Octavio, a bootstrapped founder with a full-time day job who builds GetLimpio and AddressHub on nights and weekends, just dropped some real talk about AI coding economics that the enterprise crowd needs to hear. His Substack piece cuts through the noise: for large companies, AI coding is becoming an uncontrollable software bill. For solo founders? It's missing capacity that never existed in the first place.
The Enterprise Cost Problem
Let's be honest about what's happening inside big tech right now. Thousands of employees burning premium models on long-running agents. Token usage nobody actually tracks because it's distributed across dozens of teams with zero accountability. Finance departments scrambling to understand why the AI line item keeps growing and whether any of it translates to shipping velocity. This is the real problem enterprise leaders are wrestling with—marginal productivity gains at massive scale, wrapped in a cost structure that defies traditional ROI frameworks.
The Founder Reality Check
Now flip the script entirely. You're running GetLimpio or AddressHub while holding down a 9-to-5. Your development window is before work, after work, late nights, and precious weekend hours. AI coding isn't making your engineering org slightly more productive—you don't have an engineering org. It's creating capacity you physically do not possess as a single human being. A feature that would normally consume several nights of focused work can get planned, implemented, tested, and refined in a fraction of that time when you're working with AI as a force multiplier.

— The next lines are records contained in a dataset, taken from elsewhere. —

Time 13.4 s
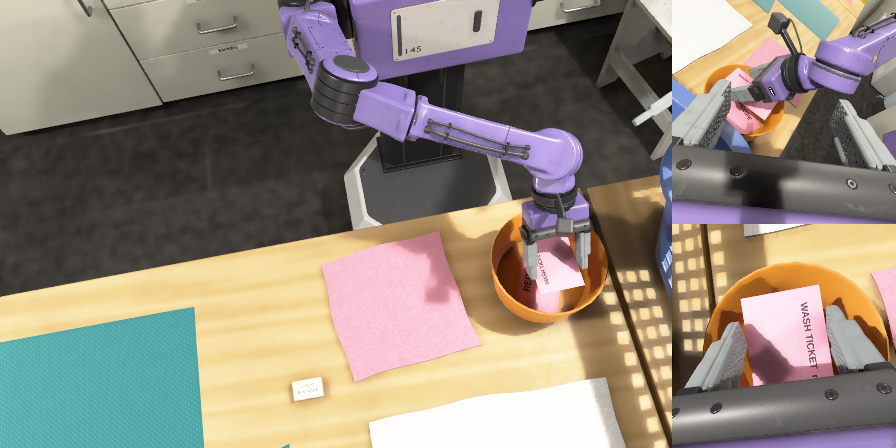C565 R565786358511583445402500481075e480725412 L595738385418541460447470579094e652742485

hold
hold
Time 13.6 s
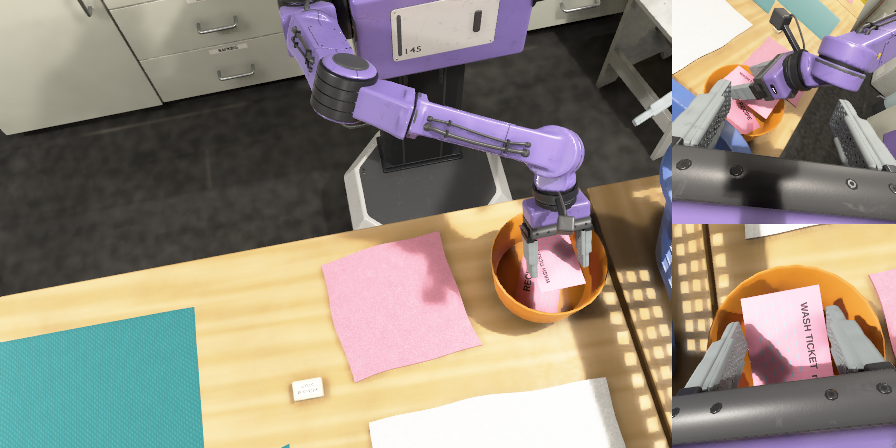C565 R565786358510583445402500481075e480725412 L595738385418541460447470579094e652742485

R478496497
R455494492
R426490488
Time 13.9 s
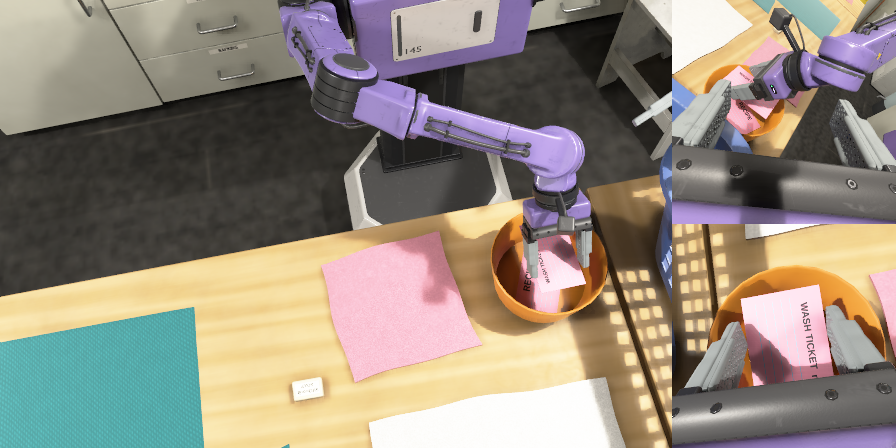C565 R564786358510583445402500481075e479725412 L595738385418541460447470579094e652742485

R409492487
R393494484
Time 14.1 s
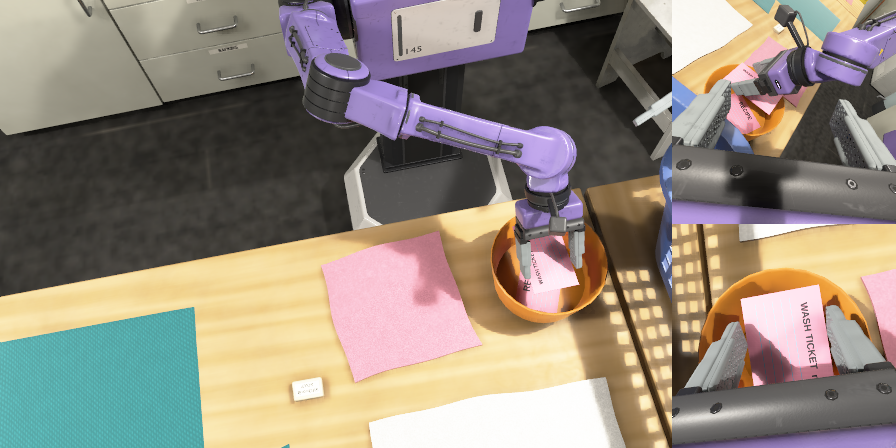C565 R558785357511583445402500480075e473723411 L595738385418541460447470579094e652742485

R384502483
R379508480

Model Discipline Is Everything
Here's where Octavio's take gets spicy: "Not every task needs the most expensive frontier model." He still reaches for stronger models when problems demand deeper reasoning, but for routine implementation work? Open coding models through tools like OpenCode Go are already good enough. And sometimes good enough at dramatically lower cost is exactly what makes the ROI calculation actually work for someone operating on bootstrap economics rather than venture-backed runway.
Key Takeaways
- For large companies, AI tooling is a cost optimization problem with unclear returns
- For bootstrapped founders, it's pure capacity creation—building what wouldn't exist otherwise
- Model discipline separates sustainable AI usage from runaway token bills
- The same technology produces entirely different economics depending on your context
The Bottom Line
The enterprise crowd is panicking about token costs while solo builders are quietly shipping products they never could have built alone. When you lack the capital for an engineering team, AI coding isn't a nice-to-have—it's the only way some of us ship at all. Same technology. Completely different math.